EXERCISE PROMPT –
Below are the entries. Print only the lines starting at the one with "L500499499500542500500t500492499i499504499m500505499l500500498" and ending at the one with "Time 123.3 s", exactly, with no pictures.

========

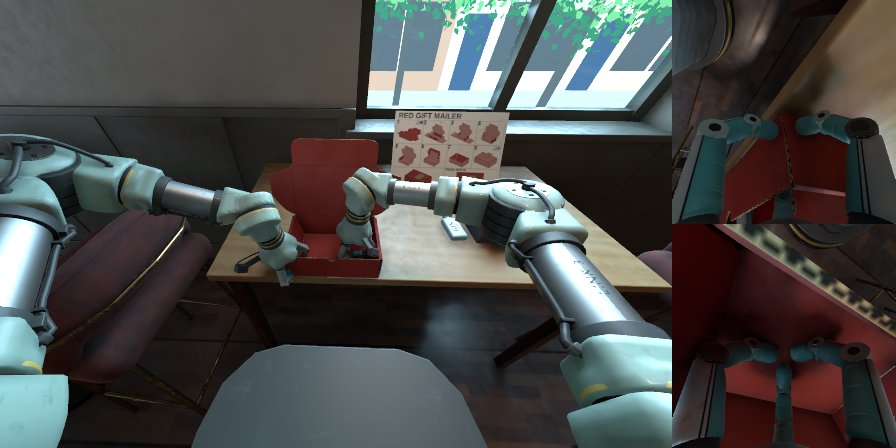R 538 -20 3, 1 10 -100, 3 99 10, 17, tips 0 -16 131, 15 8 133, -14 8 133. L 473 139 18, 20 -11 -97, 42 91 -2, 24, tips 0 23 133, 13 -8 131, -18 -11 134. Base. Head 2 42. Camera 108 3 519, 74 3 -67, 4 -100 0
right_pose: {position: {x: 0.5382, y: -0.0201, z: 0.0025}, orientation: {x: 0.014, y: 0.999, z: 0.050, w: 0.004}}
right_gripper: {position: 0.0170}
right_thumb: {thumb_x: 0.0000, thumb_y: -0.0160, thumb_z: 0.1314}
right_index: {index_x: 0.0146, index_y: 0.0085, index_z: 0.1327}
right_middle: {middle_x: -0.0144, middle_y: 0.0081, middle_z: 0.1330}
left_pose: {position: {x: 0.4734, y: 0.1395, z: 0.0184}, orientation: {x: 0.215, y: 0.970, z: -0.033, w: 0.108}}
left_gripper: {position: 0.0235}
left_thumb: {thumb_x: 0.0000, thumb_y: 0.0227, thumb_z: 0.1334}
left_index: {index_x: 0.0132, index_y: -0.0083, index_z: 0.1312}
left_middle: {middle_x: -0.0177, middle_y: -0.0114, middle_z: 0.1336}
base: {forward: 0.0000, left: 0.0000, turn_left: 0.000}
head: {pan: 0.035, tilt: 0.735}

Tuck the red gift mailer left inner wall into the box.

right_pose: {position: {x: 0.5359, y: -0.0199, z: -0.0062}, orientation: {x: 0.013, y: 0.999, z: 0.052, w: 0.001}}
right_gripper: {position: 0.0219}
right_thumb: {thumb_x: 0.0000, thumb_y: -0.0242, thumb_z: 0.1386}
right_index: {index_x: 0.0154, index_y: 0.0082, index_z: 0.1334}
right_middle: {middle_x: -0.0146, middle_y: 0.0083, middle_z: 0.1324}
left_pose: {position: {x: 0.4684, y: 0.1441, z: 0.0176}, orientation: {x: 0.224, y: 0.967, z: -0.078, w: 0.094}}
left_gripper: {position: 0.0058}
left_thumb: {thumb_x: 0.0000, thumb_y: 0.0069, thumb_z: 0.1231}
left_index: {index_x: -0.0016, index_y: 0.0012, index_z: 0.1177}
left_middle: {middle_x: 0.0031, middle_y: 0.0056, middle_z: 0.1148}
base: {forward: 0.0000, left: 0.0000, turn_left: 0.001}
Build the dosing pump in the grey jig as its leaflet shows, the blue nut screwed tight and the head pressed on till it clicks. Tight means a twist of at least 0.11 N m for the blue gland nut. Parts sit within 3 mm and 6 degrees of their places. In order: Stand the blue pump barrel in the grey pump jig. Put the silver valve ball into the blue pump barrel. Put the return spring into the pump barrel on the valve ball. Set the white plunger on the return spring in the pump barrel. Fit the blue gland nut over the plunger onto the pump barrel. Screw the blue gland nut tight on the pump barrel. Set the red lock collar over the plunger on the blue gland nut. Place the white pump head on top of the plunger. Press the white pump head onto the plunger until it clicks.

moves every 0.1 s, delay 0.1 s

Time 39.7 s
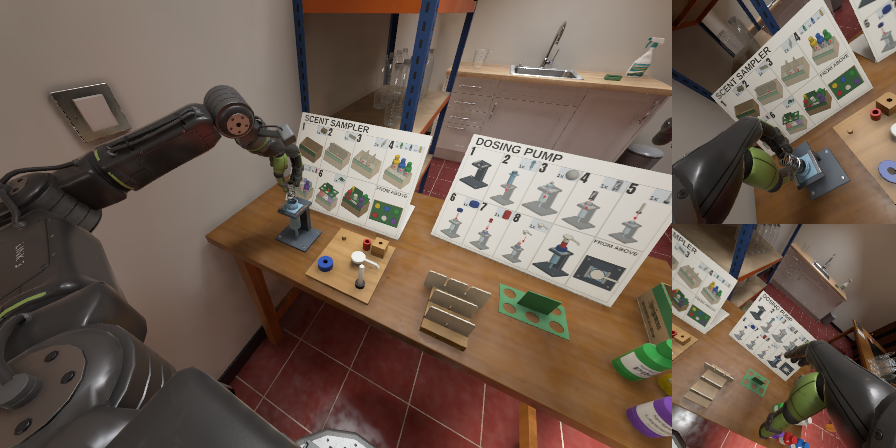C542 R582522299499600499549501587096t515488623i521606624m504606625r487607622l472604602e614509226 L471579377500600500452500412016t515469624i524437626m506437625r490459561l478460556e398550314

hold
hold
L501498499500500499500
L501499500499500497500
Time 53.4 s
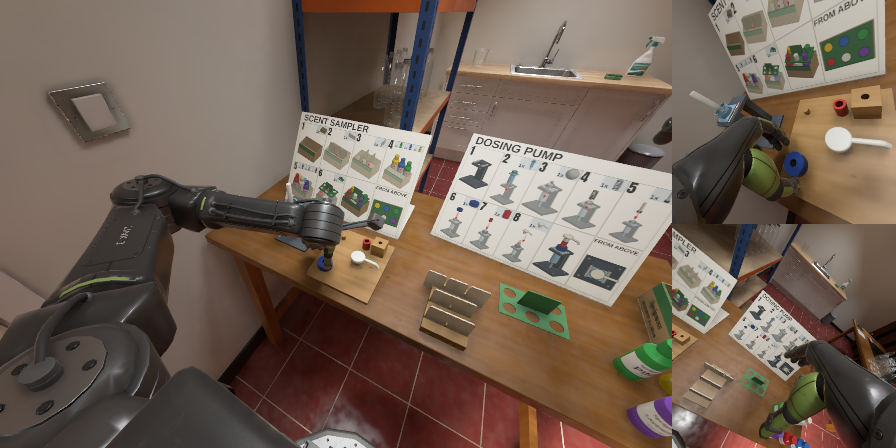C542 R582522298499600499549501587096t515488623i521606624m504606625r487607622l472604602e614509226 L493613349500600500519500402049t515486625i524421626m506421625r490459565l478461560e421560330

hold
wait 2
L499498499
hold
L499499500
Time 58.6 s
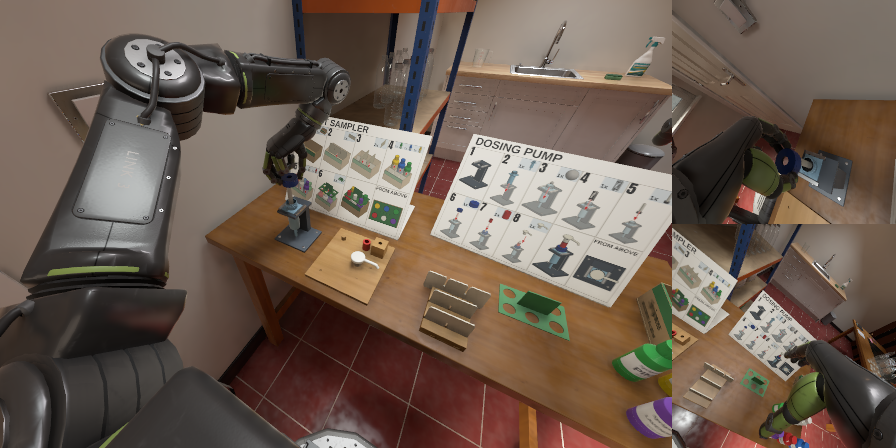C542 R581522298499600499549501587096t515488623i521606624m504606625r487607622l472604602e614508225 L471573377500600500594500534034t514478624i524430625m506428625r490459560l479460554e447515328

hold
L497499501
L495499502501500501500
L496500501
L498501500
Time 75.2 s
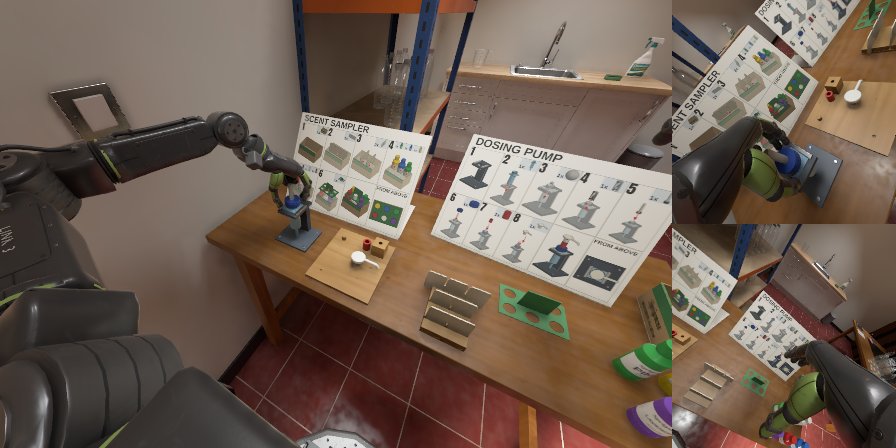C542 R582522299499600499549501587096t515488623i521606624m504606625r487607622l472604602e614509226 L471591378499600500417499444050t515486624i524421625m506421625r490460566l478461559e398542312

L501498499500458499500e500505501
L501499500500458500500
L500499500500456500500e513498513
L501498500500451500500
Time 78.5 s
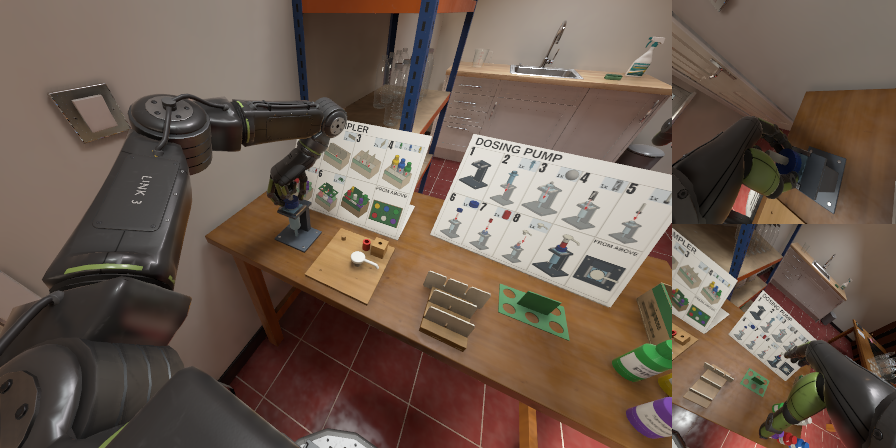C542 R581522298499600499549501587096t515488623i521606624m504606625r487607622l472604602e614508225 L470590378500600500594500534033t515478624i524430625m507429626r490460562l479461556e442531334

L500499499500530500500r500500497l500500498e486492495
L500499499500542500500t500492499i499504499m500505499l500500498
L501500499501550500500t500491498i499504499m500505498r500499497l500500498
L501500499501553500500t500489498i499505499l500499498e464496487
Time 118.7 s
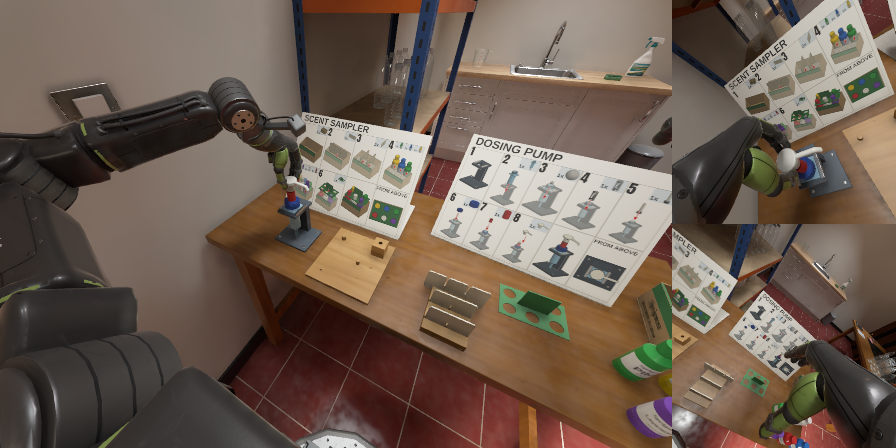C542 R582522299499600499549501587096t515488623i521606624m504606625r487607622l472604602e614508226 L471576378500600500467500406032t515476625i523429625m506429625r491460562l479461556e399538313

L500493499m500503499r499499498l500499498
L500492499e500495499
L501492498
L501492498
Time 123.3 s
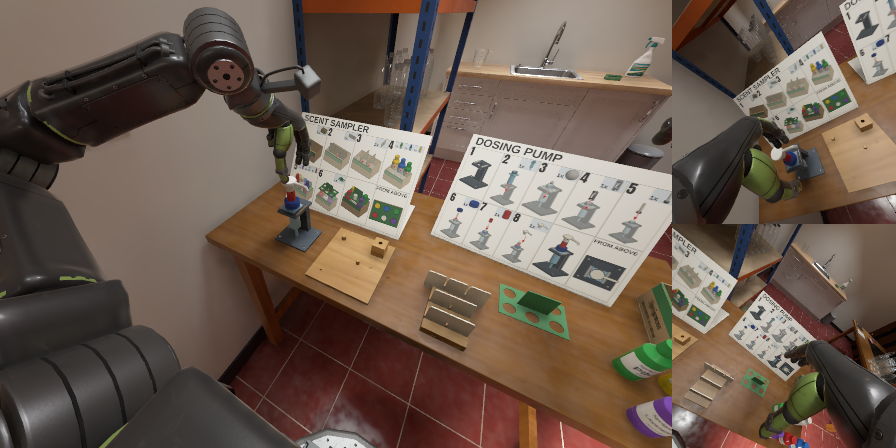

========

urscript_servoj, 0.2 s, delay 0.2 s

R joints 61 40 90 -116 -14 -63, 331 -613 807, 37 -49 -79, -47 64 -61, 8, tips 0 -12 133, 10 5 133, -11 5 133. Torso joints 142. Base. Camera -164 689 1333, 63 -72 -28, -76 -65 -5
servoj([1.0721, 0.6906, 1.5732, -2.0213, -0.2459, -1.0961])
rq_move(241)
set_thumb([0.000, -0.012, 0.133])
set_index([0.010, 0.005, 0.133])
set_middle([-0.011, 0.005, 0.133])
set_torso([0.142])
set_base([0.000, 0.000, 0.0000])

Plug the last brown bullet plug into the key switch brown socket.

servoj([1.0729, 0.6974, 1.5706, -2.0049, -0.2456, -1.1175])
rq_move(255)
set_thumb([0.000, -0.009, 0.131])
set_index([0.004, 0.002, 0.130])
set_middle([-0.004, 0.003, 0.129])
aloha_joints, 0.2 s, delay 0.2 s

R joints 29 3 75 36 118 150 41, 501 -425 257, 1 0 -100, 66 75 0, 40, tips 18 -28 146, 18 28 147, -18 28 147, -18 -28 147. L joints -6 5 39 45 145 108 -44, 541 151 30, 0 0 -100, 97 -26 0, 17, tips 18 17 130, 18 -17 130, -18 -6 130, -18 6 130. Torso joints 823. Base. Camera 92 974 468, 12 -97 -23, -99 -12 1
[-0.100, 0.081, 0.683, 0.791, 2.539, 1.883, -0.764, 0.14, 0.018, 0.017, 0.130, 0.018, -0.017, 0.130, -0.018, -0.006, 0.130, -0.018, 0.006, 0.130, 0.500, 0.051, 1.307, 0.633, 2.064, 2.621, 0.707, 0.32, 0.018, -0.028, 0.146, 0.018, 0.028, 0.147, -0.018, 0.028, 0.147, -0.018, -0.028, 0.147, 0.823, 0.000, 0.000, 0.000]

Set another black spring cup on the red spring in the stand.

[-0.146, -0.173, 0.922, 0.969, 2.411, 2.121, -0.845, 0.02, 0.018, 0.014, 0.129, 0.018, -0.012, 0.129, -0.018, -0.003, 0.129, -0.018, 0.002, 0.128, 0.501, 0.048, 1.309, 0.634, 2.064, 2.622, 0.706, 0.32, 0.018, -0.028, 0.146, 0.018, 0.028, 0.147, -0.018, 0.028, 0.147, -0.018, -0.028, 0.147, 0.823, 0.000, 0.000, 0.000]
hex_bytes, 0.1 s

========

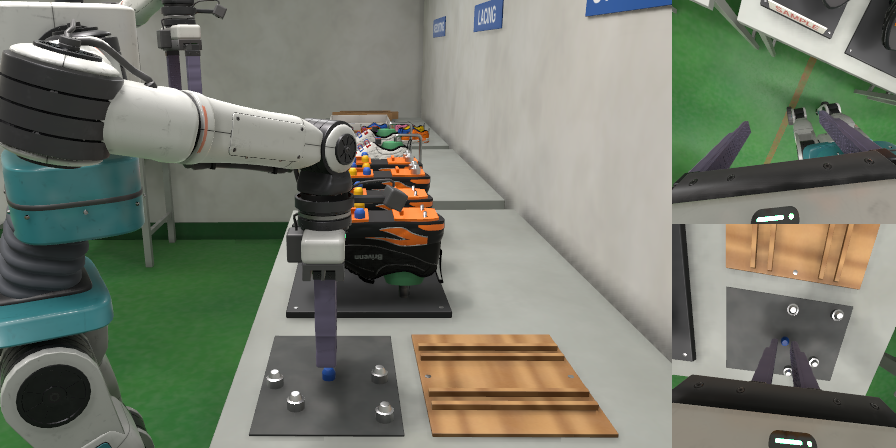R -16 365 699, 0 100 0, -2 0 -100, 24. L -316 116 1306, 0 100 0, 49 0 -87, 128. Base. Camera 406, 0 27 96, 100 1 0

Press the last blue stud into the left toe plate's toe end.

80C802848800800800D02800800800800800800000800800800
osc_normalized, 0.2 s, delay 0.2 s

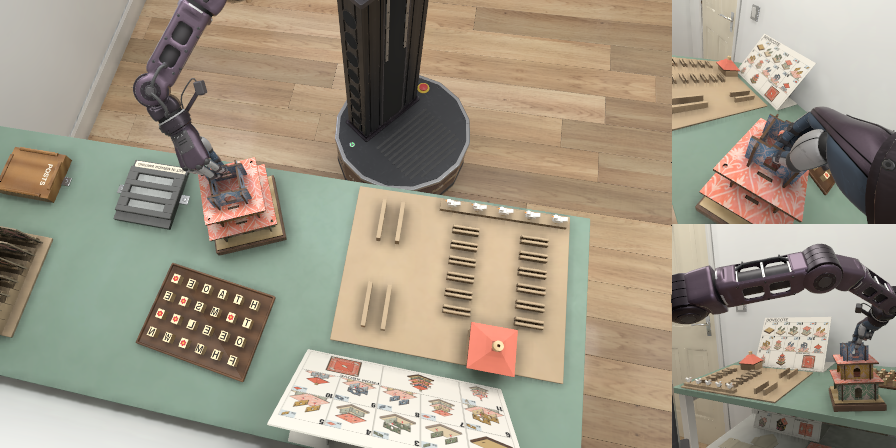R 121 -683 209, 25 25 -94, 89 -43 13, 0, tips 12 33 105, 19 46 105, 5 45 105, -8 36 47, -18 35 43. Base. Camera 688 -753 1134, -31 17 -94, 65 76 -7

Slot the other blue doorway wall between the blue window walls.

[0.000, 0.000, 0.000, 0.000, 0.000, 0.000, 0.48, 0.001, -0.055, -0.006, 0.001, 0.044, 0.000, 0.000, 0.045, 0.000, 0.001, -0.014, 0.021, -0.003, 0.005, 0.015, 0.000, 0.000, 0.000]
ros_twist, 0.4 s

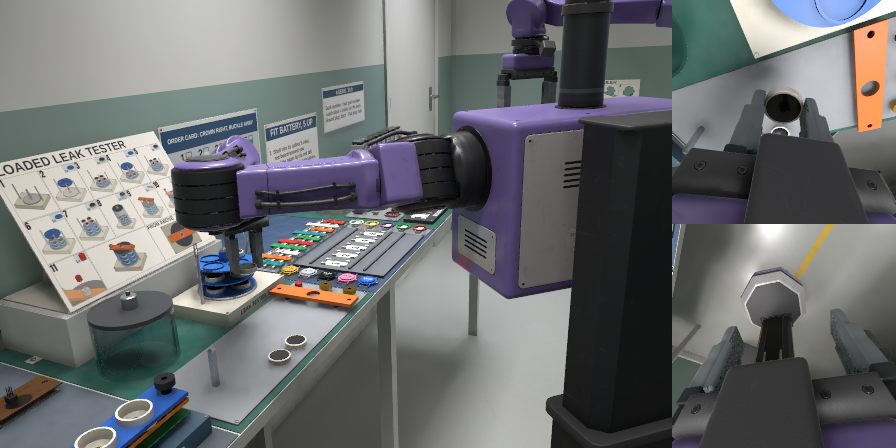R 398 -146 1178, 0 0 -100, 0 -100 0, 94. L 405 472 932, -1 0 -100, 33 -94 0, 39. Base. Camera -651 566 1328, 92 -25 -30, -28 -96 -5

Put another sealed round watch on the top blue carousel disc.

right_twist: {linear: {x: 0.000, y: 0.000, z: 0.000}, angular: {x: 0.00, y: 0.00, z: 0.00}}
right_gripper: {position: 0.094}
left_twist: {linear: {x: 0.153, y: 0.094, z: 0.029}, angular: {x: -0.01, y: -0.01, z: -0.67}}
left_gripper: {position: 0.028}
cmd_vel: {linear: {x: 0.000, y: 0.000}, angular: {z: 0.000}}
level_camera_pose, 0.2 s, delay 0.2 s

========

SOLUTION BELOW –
L500499499500542500500t500492499i499504499m500505499l500500498
L501500499501550500500t500491498i499504499m500505498r500499497l500500498
L501500499501553500500t500489498i499505499l500499498e464496487
Time 118.7 s
C542 R582522299499600499549501587096t515488623i521606624m504606625r487607622l472604602e614508226 L471576378500600500467500406032t515476625i523429625m506429625r491460562l479461556e399538313

L500493499m500503499r499499498l500499498
L500492499e500495499
L501492498
L501492498
Time 123.3 s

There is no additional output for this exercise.